Strukturversagen oder nur Lehrermangel?

Rund 240.000 Schülerinnen und Schüler müssen bis September nicht mehr an die Schule denken. Die Politik aber muss an den drohenden Lehrermangel im Herbst denken. Der eine sieht dabei Quereinsteiger als Lösung, der andere spricht von strukturellem Versagen.

Bildungsminister Martin Polaschek (ÖVP) will den Quereinstieg erleichtern, also noch nicht fertig ausgebildete Lehrkräften oder in anderen Disziplinen ausgebildete Menschen für den Unterricht einsetzen. Es ist ein Weg, auf dem Wien schon Erfahrungen gesammelt hat. Alice Klanjsek-Bratke, Direktorin der Ganztages-Volksschule Florian Hedorfer Straße, sieht dem Herbst gelassen entgegen: „Bei mir sieht es sehr gut aus. Ich habe aber sehr viele Studentinnen, nicht wirklich vollständig ausgebildete Lehrerinnen.“

Sie sollen schnell Fuß fassen und Praxis finden, um für fehlende Lehrer auch wirklich einspringen zu können. Die Volksschullehrerin Vanessa Pasterniak hat ihr Lehramtsstudium abgeschlossen, arbeitet derzeit an ihrem Master. Sie habe schon viele Erfahrungen sammeln können in den eineinhalb Jahren, in denen sie als Lehrerin arbeitet: „Die Direktorin vertraut mir jetzt eine erste Klasse an, also das zeigt schon, dass wir Studierenden schon einiges auf dem Kasten haben.“

Lehrermangel trübt Ferienbeginn

In den Schulschluss in Ostösterreich mischt sich bei vielen die Sorge, wie man im Herbst den sich verschärfenden Lehrermangel in den Griff bekommt. Bildungsminister Martin Polaschek will den Quereinstieg erleichtern.

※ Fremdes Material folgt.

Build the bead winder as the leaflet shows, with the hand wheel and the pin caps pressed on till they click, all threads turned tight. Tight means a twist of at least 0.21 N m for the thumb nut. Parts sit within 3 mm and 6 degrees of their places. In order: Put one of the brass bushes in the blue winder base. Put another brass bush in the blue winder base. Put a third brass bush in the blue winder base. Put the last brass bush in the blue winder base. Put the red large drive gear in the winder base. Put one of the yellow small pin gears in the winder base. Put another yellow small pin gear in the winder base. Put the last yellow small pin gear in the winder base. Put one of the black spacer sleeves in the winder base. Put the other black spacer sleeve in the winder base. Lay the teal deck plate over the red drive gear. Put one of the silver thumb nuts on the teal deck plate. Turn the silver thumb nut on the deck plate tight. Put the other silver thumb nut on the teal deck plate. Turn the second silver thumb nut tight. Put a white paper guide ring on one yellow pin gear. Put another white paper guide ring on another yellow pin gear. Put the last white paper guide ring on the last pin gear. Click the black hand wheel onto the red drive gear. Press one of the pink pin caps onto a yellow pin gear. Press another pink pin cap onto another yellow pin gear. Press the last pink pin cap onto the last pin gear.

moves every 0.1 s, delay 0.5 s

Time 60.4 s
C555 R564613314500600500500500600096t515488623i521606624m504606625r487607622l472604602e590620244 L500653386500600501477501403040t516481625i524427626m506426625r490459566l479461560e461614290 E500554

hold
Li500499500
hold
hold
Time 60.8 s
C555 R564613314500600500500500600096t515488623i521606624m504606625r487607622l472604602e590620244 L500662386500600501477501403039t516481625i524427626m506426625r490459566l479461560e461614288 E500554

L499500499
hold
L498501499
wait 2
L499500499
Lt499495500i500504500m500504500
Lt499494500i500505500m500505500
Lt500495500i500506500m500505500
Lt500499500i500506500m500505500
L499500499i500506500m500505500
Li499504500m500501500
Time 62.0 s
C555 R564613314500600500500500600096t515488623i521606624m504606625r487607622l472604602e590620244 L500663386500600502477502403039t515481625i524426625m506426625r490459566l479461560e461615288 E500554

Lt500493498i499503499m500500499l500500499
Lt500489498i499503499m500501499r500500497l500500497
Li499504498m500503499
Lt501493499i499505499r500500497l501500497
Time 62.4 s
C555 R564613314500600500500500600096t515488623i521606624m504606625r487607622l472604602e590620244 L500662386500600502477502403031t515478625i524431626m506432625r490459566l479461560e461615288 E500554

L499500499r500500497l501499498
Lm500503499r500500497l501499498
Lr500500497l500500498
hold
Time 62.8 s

Einfachere Zugänge für Quereinsteiger in Wien

Neben Lehramtsstudenten setzt Wien schon jetzt auch auf Leute mit anderen Hochschulstudien. So können etwa Quereinsteiger ohne Lehramt Mathematik aber mit Diplomstudium Mathematik unterrichten. Sie werden etwa von der gemeinnützigen Vereinigung „Teach for Austria“ nach einem pädagogischen Kurs für zwei Jahre an Schulen vermittelt.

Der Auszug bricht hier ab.